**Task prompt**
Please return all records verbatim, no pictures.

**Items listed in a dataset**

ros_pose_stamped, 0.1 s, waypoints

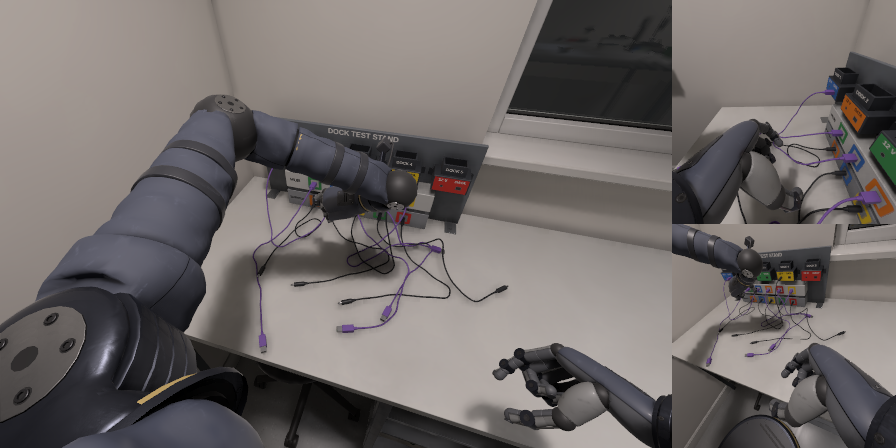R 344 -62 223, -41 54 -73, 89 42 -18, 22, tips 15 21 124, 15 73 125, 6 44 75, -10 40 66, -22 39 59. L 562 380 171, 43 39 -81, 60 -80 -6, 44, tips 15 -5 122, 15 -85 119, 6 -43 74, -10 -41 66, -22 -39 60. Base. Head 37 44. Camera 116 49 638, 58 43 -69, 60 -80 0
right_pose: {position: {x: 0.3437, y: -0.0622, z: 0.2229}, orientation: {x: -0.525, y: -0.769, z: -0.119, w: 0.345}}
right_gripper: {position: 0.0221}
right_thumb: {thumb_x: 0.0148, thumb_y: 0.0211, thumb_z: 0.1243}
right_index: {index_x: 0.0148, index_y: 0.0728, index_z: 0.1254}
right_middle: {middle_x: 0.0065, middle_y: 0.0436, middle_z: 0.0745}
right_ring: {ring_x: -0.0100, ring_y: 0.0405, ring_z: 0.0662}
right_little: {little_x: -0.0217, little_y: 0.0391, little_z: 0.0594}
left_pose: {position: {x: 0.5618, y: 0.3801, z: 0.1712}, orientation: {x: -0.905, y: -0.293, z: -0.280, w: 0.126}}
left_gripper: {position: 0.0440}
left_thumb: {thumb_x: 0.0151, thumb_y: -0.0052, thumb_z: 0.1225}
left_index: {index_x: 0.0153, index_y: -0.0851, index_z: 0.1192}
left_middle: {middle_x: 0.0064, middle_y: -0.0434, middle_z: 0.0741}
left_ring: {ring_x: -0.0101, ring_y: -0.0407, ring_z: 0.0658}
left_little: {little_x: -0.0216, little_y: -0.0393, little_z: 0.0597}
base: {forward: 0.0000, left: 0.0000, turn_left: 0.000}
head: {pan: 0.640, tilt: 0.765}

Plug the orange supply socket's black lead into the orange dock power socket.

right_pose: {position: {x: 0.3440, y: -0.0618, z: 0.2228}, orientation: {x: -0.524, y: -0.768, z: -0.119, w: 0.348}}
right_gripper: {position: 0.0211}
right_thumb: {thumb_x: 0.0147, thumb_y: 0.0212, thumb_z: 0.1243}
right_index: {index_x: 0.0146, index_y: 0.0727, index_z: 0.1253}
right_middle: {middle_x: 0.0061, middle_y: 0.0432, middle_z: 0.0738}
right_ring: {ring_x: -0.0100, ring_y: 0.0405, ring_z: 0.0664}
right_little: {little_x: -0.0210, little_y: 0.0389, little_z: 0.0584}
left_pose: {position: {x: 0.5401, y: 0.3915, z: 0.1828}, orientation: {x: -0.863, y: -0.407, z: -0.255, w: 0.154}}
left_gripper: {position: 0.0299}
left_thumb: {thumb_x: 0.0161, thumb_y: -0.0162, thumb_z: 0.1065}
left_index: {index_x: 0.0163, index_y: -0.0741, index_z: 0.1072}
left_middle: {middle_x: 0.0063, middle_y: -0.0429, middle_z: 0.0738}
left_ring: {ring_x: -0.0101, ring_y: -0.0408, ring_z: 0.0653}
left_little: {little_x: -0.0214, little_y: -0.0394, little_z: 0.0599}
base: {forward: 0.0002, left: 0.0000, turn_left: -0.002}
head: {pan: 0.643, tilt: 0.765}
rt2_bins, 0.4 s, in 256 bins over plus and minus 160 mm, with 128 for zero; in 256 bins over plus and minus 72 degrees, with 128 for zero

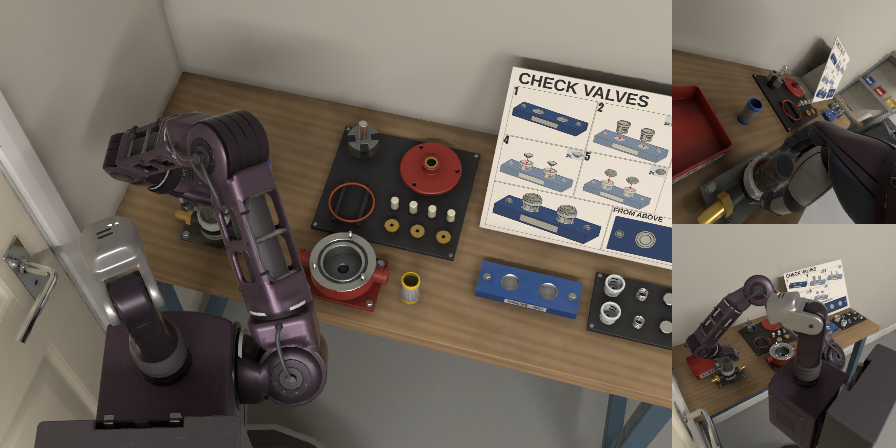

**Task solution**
ros_pose_stamped, 0.1 s, waypoints

R 344 -62 223, -41 54 -73, 89 42 -18, 22, tips 15 21 124, 15 73 125, 6 44 75, -10 40 66, -22 39 59. L 562 380 171, 43 39 -81, 60 -80 -6, 44, tips 15 -5 122, 15 -85 119, 6 -43 74, -10 -41 66, -22 -39 60. Base. Head 37 44. Camera 116 49 638, 58 43 -69, 60 -80 0
right_pose: {position: {x: 0.3437, y: -0.0622, z: 0.2229}, orientation: {x: -0.525, y: -0.769, z: -0.119, w: 0.345}}
right_gripper: {position: 0.0221}
right_thumb: {thumb_x: 0.0148, thumb_y: 0.0211, thumb_z: 0.1243}
right_index: {index_x: 0.0148, index_y: 0.0728, index_z: 0.1254}
right_middle: {middle_x: 0.0065, middle_y: 0.0436, middle_z: 0.0745}
right_ring: {ring_x: -0.0100, ring_y: 0.0405, ring_z: 0.0662}
right_little: {little_x: -0.0217, little_y: 0.0391, little_z: 0.0594}
left_pose: {position: {x: 0.5618, y: 0.3801, z: 0.1712}, orientation: {x: -0.905, y: -0.293, z: -0.280, w: 0.126}}
left_gripper: {position: 0.0440}
left_thumb: {thumb_x: 0.0151, thumb_y: -0.0052, thumb_z: 0.1225}
left_index: {index_x: 0.0153, index_y: -0.0851, index_z: 0.1192}
left_middle: {middle_x: 0.0064, middle_y: -0.0434, middle_z: 0.0741}
left_ring: {ring_x: -0.0101, ring_y: -0.0407, ring_z: 0.0658}
left_little: {little_x: -0.0216, little_y: -0.0393, little_z: 0.0597}
base: {forward: 0.0000, left: 0.0000, turn_left: 0.000}
head: {pan: 0.640, tilt: 0.765}

Plug the orange supply socket's black lead into the orange dock power socket.

right_pose: {position: {x: 0.3440, y: -0.0618, z: 0.2228}, orientation: {x: -0.524, y: -0.768, z: -0.119, w: 0.348}}
right_gripper: {position: 0.0211}
right_thumb: {thumb_x: 0.0147, thumb_y: 0.0212, thumb_z: 0.1243}
right_index: {index_x: 0.0146, index_y: 0.0727, index_z: 0.1253}
right_middle: {middle_x: 0.0061, middle_y: 0.0432, middle_z: 0.0738}
right_ring: {ring_x: -0.0100, ring_y: 0.0405, ring_z: 0.0664}
right_little: {little_x: -0.0210, little_y: 0.0389, little_z: 0.0584}
left_pose: {position: {x: 0.5401, y: 0.3915, z: 0.1828}, orientation: {x: -0.863, y: -0.407, z: -0.255, w: 0.154}}
left_gripper: {position: 0.0299}
left_thumb: {thumb_x: 0.0161, thumb_y: -0.0162, thumb_z: 0.1065}
left_index: {index_x: 0.0163, index_y: -0.0741, index_z: 0.1072}
left_middle: {middle_x: 0.0063, middle_y: -0.0429, middle_z: 0.0738}
left_ring: {ring_x: -0.0101, ring_y: -0.0408, ring_z: 0.0653}
left_little: {little_x: -0.0214, little_y: -0.0394, little_z: 0.0599}
base: {forward: 0.0002, left: 0.0000, turn_left: -0.002}
head: {pan: 0.643, tilt: 0.765}
rt2_bins, 0.4 s, in 256 bins over plus and minus 160 mm, with 128 for zero; in 256 bins over plus and minus 72 degrees, with 128 for zero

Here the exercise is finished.